Btw, it's fine for people to refer to it as a 'virus', although it doesn't have the characteristics of one, people have been using the word in this context so much that it's just become generally acceptable for any type of malware, at least outside of professional areas.


DLL's are for Windows operating systems, so you are indeed fine for this trojan.

Yes, that's fine.

Thankyou much!

[Puntar]

Hmm, wouldn't tying MAC address of you Ethernet card to the Authenticator make it very hard on the hackers?

Another way would be to input 2nd Authenticator number just after log in (in that log-in Auth phase player still cannot interact with anything).

[Deviltry]

Hmm, wouldn't tying MAC address of you Ethernet card to the Authenticator make it very hard on the hackers?

Another way would be to input 2nd Authenticator number just after log in (in that log-in Auth phase player still cannot interact with anything).
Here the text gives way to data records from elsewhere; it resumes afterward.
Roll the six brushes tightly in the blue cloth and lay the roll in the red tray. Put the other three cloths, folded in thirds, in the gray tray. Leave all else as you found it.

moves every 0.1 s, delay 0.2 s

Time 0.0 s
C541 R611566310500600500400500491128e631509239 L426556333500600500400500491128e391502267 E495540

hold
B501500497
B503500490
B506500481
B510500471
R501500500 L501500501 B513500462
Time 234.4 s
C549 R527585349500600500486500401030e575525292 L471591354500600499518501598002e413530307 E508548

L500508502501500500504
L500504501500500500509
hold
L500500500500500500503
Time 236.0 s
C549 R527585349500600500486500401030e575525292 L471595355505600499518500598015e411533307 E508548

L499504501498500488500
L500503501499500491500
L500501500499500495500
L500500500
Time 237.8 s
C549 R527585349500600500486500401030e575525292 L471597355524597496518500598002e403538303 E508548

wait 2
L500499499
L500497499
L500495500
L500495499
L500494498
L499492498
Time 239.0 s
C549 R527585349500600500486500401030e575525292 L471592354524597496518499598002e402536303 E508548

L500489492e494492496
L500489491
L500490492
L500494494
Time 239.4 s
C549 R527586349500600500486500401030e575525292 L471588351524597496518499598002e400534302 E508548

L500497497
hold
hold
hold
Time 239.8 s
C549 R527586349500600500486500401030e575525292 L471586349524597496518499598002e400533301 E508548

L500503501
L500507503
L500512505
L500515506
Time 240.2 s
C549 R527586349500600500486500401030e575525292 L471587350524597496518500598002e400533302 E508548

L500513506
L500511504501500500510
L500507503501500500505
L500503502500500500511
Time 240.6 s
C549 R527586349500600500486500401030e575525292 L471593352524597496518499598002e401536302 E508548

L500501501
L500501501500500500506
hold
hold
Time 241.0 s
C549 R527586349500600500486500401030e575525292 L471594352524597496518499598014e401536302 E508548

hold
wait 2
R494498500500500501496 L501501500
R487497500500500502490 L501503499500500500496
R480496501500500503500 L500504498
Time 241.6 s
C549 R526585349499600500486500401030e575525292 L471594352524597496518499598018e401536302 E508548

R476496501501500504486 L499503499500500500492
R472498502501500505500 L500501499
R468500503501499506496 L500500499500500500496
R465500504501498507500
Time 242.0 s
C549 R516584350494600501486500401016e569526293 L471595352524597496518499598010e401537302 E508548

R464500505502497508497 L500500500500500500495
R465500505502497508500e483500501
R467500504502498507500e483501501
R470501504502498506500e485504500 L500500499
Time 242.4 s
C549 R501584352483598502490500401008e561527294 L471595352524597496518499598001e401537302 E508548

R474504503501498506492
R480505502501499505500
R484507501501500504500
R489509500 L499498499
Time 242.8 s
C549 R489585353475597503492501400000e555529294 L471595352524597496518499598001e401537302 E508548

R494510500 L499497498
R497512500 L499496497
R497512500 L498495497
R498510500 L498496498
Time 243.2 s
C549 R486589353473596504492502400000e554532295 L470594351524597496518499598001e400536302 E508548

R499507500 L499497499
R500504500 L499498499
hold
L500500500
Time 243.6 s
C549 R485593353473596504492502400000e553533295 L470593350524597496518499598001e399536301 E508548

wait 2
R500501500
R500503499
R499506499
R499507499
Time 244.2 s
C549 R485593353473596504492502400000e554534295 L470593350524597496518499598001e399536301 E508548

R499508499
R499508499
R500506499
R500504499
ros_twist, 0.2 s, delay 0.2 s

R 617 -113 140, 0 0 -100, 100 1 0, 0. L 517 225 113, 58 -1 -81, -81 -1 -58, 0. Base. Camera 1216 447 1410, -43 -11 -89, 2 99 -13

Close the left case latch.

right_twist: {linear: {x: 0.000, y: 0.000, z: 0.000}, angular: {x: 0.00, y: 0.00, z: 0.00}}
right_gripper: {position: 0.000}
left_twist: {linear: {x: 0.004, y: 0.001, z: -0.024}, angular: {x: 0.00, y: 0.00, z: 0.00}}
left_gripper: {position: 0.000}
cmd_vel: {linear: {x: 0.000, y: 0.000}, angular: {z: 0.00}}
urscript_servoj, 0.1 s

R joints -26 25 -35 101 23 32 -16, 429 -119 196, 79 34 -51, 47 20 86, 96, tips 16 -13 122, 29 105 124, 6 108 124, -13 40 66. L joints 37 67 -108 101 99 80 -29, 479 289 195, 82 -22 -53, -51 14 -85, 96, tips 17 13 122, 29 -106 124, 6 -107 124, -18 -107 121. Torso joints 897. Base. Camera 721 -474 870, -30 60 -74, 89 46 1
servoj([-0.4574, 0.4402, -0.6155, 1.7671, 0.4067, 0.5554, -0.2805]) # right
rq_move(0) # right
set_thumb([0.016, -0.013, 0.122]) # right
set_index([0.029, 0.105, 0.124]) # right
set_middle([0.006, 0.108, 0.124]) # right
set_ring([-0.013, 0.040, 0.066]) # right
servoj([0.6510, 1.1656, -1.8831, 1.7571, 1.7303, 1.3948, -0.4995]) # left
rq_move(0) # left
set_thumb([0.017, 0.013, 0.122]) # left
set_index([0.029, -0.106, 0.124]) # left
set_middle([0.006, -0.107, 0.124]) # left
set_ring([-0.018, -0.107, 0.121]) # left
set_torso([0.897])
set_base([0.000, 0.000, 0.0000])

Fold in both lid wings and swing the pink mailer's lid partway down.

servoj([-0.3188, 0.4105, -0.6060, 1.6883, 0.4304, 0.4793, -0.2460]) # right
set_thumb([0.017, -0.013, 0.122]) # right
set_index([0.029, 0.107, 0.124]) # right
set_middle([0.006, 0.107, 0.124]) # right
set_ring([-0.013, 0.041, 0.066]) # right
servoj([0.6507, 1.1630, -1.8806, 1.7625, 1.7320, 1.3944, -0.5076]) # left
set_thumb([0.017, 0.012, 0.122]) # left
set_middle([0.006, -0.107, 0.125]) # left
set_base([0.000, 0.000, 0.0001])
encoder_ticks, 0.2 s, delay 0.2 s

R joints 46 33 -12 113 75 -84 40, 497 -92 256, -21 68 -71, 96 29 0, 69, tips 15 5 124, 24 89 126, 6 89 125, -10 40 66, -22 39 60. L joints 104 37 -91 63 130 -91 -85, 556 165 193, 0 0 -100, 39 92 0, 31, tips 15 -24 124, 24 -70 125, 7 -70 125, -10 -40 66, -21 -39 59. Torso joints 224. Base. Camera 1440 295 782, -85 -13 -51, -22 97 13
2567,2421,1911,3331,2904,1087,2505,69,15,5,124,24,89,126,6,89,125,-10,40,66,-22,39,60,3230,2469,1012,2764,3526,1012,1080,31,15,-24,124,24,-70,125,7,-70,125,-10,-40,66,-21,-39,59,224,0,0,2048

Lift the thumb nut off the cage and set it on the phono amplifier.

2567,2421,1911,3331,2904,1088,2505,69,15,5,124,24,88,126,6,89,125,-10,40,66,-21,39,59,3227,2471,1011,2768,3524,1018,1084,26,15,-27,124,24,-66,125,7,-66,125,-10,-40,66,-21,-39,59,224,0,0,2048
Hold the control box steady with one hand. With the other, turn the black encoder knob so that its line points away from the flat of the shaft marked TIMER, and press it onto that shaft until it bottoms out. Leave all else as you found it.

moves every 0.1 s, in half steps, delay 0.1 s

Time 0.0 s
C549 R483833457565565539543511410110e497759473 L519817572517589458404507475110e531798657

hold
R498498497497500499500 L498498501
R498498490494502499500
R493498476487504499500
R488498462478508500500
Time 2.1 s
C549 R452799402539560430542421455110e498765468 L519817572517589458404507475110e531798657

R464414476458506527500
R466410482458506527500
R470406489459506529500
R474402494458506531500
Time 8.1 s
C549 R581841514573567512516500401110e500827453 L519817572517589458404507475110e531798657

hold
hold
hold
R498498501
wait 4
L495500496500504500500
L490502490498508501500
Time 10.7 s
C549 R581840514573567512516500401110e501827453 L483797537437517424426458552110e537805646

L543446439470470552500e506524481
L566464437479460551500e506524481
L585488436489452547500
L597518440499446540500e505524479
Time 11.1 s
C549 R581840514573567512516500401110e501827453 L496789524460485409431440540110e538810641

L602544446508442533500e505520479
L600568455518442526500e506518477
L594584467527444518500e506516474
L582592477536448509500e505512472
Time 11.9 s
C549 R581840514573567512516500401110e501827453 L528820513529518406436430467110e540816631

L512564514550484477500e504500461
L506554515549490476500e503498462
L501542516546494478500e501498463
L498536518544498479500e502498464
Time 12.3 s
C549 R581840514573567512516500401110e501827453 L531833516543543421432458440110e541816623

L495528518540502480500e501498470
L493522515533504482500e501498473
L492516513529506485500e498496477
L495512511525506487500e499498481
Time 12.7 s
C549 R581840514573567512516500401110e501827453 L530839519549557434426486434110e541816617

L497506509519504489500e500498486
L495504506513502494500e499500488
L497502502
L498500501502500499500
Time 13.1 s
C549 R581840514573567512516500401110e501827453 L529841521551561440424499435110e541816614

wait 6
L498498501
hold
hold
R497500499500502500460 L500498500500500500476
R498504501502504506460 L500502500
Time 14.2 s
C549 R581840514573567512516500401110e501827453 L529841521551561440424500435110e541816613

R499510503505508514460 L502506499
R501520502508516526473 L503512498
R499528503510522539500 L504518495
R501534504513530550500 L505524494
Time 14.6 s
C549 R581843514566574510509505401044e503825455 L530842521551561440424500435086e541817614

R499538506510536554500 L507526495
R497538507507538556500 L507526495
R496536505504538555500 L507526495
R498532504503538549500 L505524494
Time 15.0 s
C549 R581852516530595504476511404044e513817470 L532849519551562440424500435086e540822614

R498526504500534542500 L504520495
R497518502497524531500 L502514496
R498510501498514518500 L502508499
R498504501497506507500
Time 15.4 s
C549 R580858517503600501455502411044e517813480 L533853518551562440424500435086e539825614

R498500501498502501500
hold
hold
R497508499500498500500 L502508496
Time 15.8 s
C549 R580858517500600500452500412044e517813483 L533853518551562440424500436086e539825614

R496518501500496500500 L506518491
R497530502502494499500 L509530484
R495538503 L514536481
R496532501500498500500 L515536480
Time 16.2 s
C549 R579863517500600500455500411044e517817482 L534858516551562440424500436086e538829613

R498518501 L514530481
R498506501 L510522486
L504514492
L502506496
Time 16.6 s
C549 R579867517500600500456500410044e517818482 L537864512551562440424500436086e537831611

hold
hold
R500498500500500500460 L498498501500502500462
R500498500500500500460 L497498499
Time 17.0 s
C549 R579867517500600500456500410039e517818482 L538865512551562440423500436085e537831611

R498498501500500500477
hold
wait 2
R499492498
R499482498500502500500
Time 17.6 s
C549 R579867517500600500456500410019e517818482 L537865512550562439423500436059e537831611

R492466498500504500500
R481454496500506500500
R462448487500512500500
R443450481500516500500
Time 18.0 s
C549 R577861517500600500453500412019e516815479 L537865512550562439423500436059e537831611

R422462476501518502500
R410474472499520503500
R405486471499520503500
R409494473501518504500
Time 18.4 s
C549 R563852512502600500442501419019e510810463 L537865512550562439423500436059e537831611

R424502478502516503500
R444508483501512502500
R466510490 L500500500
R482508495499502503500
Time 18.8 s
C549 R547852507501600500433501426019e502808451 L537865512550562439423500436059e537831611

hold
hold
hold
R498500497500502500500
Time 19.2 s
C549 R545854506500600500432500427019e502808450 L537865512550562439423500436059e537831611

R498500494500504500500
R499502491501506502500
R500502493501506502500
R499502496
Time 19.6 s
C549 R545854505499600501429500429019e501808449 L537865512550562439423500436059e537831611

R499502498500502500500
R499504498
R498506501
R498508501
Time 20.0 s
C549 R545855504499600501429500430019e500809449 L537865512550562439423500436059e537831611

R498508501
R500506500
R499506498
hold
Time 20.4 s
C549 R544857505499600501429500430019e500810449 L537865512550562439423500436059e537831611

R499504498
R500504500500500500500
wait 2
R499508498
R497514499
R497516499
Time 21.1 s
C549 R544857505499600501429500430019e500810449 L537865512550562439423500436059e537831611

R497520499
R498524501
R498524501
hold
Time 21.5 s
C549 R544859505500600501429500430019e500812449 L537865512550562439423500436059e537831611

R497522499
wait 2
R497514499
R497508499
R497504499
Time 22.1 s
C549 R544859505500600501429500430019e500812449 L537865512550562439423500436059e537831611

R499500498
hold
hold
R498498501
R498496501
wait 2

Changing MAC address takes like 10 seconds. And reading it when you have a trojan installed on your victim's computer is piss easy.

[TobiasX]

Bit of a contradiction there,

If the only reason people try to hack them less is because the majority of home users are on pc's (you mean windows), then macs ARE safer because they're being targeted less

The majority of viruses target a computer; they don't care whether it's a mac or a windows pc.
There are a number of viruses that specifically target windows pcs. This is a very small number relative to the total number of viruses that exist.